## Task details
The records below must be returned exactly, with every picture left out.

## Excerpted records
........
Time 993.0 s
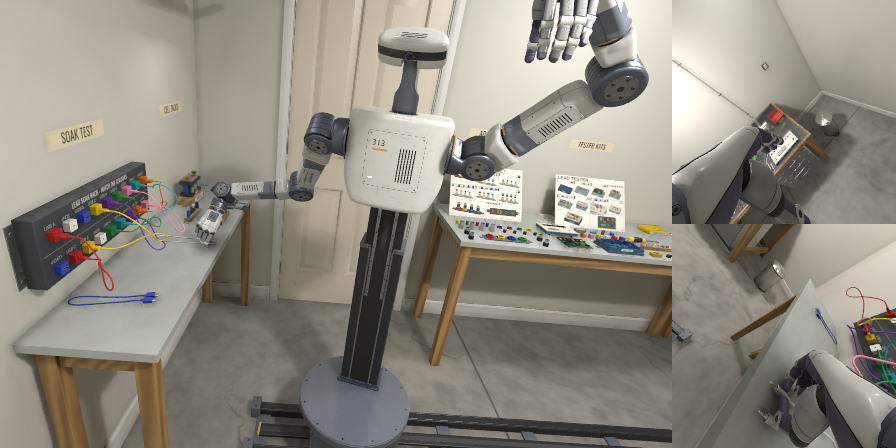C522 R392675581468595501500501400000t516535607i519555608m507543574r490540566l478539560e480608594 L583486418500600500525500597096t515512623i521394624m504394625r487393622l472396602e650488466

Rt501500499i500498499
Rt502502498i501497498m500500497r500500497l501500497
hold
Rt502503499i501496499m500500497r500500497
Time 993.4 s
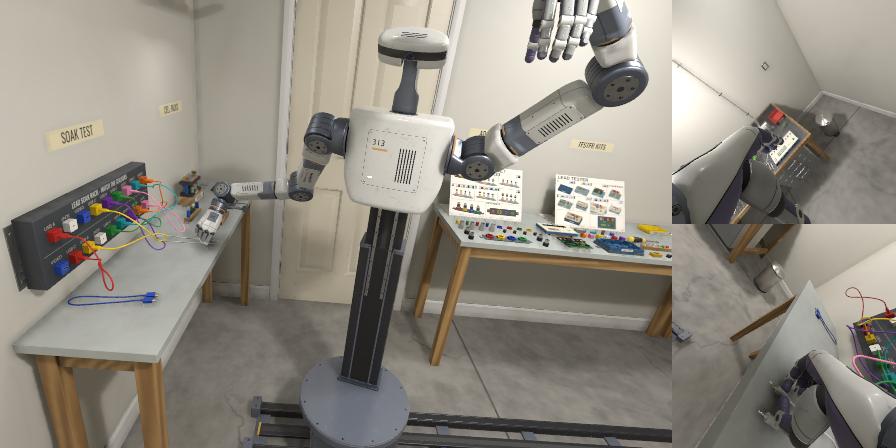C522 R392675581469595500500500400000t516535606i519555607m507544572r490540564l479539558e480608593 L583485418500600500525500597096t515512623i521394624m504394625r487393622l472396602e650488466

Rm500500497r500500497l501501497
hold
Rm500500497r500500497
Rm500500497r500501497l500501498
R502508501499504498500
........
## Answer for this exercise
Time 993.0 s
C522 R392675581468595501500501400000t516535607i519555608m507543574r490540566l478539560e480608594 L583486418500600500525500597096t515512623i521394624m504394625r487393622l472396602e650488466

Rt501500499i500498499
Rt502502498i501497498m500500497r500500497l501500497
hold
Rt502503499i501496499m500500497r500500497
Time 993.4 s
C522 R392675581469595500500500400000t516535606i519555607m507544572r490540564l479539558e480608593 L583485418500600500525500597096t515512623i521394624m504394625r487393622l472396602e650488466

Rm500500497r500500497l501501497
hold
Rm500500497r500500497
Rm500500497r500501497l500501498
R502508501499504498500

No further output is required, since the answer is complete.